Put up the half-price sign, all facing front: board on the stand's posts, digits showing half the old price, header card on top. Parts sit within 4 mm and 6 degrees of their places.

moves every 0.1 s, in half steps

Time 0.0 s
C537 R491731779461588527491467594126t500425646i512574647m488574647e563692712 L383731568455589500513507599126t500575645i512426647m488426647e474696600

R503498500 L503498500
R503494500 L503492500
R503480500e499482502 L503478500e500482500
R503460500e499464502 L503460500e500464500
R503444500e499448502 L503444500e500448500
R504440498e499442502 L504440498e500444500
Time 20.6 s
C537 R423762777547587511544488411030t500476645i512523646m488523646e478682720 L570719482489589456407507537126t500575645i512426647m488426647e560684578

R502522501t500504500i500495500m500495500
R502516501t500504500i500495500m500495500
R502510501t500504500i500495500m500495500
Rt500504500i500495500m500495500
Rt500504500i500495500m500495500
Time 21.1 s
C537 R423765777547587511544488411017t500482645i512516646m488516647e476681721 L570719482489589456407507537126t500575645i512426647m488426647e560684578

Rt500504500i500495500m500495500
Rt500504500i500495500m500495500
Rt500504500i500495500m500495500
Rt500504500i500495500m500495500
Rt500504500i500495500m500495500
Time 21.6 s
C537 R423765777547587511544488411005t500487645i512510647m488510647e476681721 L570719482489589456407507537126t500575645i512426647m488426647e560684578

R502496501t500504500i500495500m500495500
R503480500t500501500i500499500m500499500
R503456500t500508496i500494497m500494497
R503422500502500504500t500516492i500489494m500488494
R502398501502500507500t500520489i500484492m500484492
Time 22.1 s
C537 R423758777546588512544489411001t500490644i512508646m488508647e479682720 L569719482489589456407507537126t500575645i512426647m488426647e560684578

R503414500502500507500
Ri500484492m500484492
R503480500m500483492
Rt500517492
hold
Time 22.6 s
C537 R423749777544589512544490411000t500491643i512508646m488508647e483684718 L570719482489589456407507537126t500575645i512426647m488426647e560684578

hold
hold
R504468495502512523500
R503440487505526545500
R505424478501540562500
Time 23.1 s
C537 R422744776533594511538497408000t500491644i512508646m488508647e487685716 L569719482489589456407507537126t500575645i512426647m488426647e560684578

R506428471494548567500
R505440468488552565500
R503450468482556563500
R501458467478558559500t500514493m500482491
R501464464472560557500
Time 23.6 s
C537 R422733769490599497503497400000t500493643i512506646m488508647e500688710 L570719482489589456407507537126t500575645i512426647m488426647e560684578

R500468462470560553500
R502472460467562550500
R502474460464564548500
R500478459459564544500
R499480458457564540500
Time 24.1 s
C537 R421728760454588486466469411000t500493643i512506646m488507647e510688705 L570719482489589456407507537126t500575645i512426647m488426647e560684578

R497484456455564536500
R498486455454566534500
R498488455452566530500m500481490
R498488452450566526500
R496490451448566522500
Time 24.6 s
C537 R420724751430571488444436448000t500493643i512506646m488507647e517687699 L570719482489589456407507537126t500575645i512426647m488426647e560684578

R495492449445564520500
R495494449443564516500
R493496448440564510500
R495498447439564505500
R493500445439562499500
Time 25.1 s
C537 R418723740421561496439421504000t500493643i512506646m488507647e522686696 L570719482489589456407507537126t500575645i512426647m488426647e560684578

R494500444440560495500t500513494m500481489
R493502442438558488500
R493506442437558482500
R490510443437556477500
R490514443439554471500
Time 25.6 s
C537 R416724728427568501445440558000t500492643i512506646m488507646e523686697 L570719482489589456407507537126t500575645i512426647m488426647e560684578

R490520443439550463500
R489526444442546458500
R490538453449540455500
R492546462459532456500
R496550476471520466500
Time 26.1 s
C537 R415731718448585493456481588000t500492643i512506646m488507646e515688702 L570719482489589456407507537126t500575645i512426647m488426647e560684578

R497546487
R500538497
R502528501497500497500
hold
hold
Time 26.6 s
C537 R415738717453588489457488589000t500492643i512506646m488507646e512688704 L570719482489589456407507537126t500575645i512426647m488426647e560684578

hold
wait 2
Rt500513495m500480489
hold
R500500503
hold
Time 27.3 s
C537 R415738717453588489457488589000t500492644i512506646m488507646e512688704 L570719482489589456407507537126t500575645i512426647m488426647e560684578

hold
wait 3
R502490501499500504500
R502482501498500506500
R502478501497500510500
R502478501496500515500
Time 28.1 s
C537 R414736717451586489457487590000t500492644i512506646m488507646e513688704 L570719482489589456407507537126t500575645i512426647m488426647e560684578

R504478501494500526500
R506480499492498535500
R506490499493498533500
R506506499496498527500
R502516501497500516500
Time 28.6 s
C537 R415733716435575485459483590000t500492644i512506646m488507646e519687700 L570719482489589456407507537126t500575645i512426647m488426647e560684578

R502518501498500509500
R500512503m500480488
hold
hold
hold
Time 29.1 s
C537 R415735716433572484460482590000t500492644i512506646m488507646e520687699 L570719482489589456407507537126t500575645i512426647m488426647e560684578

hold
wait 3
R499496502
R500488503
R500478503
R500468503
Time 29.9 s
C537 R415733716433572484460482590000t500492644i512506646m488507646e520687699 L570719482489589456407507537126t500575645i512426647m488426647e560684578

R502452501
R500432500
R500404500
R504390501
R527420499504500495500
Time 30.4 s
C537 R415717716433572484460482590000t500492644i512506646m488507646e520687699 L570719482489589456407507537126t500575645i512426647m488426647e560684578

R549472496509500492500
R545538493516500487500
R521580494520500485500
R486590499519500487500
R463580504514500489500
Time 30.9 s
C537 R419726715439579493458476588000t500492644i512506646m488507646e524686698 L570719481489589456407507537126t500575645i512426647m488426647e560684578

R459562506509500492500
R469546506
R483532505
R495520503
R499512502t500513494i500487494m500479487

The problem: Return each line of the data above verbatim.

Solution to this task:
Put up the half-price sign, all facing front: board on the stand's posts, digits showing half the old price, header card on top. Parts sit within 4 mm and 6 degrees of their places.

moves every 0.1 s, in half steps

Time 0.0 s
C537 R491731779461588527491467594126t500425646i512574647m488574647e563692712 L383731568455589500513507599126t500575645i512426647m488426647e474696600

R503498500 L503498500
R503494500 L503492500
R503480500e499482502 L503478500e500482500
R503460500e499464502 L503460500e500464500
R503444500e499448502 L503444500e500448500
R504440498e499442502 L504440498e500444500
Time 20.6 s
C537 R423762777547587511544488411030t500476645i512523646m488523646e478682720 L570719482489589456407507537126t500575645i512426647m488426647e560684578

R502522501t500504500i500495500m500495500
R502516501t500504500i500495500m500495500
R502510501t500504500i500495500m500495500
Rt500504500i500495500m500495500
Rt500504500i500495500m500495500
Time 21.1 s
C537 R423765777547587511544488411017t500482645i512516646m488516647e476681721 L570719482489589456407507537126t500575645i512426647m488426647e560684578

Rt500504500i500495500m500495500
Rt500504500i500495500m500495500
Rt500504500i500495500m500495500
Rt500504500i500495500m500495500
Rt500504500i500495500m500495500
Time 21.6 s
C537 R423765777547587511544488411005t500487645i512510647m488510647e476681721 L570719482489589456407507537126t500575645i512426647m488426647e560684578

R502496501t500504500i500495500m500495500
R503480500t500501500i500499500m500499500
R503456500t500508496i500494497m500494497
R503422500502500504500t500516492i500489494m500488494
R502398501502500507500t500520489i500484492m500484492
Time 22.1 s
C537 R423758777546588512544489411001t500490644i512508646m488508647e479682720 L569719482489589456407507537126t500575645i512426647m488426647e560684578

R503414500502500507500
Ri500484492m500484492
R503480500m500483492
Rt500517492
hold
Time 22.6 s
C537 R423749777544589512544490411000t500491643i512508646m488508647e483684718 L570719482489589456407507537126t500575645i512426647m488426647e560684578

hold
hold
R504468495502512523500
R503440487505526545500
R505424478501540562500
Time 23.1 s
C537 R422744776533594511538497408000t500491644i512508646m488508647e487685716 L569719482489589456407507537126t500575645i512426647m488426647e560684578

R506428471494548567500
R505440468488552565500
R503450468482556563500
R501458467478558559500t500514493m500482491
R501464464472560557500
Time 23.6 s
C537 R422733769490599497503497400000t500493643i512506646m488508647e500688710 L570719482489589456407507537126t500575645i512426647m488426647e560684578

R500468462470560553500
R502472460467562550500
R502474460464564548500
R500478459459564544500
R499480458457564540500
Time 24.1 s
C537 R421728760454588486466469411000t500493643i512506646m488507647e510688705 L570719482489589456407507537126t500575645i512426647m488426647e560684578

R497484456455564536500
R498486455454566534500
R498488455452566530500m500481490
R498488452450566526500
R496490451448566522500
Time 24.6 s
C537 R420724751430571488444436448000t500493643i512506646m488507647e517687699 L570719482489589456407507537126t500575645i512426647m488426647e560684578

R495492449445564520500
R495494449443564516500
R493496448440564510500
R495498447439564505500
R493500445439562499500
Time 25.1 s
C537 R418723740421561496439421504000t500493643i512506646m488507647e522686696 L570719482489589456407507537126t500575645i512426647m488426647e560684578

R494500444440560495500t500513494m500481489
R493502442438558488500
R493506442437558482500
R490510443437556477500
R490514443439554471500
Time 25.6 s
C537 R416724728427568501445440558000t500492643i512506646m488507646e523686697 L570719482489589456407507537126t500575645i512426647m488426647e560684578

R490520443439550463500
R489526444442546458500
R490538453449540455500
R492546462459532456500
R496550476471520466500
Time 26.1 s
C537 R415731718448585493456481588000t500492643i512506646m488507646e515688702 L570719482489589456407507537126t500575645i512426647m488426647e560684578

R497546487
R500538497
R502528501497500497500
hold
hold
Time 26.6 s
C537 R415738717453588489457488589000t500492643i512506646m488507646e512688704 L570719482489589456407507537126t500575645i512426647m488426647e560684578

hold
wait 2
Rt500513495m500480489
hold
R500500503
hold
Time 27.3 s
C537 R415738717453588489457488589000t500492644i512506646m488507646e512688704 L570719482489589456407507537126t500575645i512426647m488426647e560684578

hold
wait 3
R502490501499500504500
R502482501498500506500
R502478501497500510500
R502478501496500515500
Time 28.1 s
C537 R414736717451586489457487590000t500492644i512506646m488507646e513688704 L570719482489589456407507537126t500575645i512426647m488426647e560684578

R504478501494500526500
R506480499492498535500
R506490499493498533500
R506506499496498527500
R502516501497500516500
Time 28.6 s
C537 R415733716435575485459483590000t500492644i512506646m488507646e519687700 L570719482489589456407507537126t500575645i512426647m488426647e560684578

R502518501498500509500
R500512503m500480488
hold
hold
hold
Time 29.1 s
C537 R415735716433572484460482590000t500492644i512506646m488507646e520687699 L570719482489589456407507537126t500575645i512426647m488426647e560684578

hold
wait 3
R499496502
R500488503
R500478503
R500468503
Time 29.9 s
C537 R415733716433572484460482590000t500492644i512506646m488507646e520687699 L570719482489589456407507537126t500575645i512426647m488426647e560684578

R502452501
R500432500
R500404500
R504390501
R527420499504500495500
Time 30.4 s
C537 R415717716433572484460482590000t500492644i512506646m488507646e520687699 L570719482489589456407507537126t500575645i512426647m488426647e560684578

R549472496509500492500
R545538493516500487500
R521580494520500485500
R486590499519500487500
R463580504514500489500
Time 30.9 s
C537 R419726715439579493458476588000t500492644i512506646m488507646e524686698 L570719481489589456407507537126t500575645i512426647m488426647e560684578

R459562506509500492500
R469546506
R483532505
R495520503
R499512502t500513494i500487494m500479487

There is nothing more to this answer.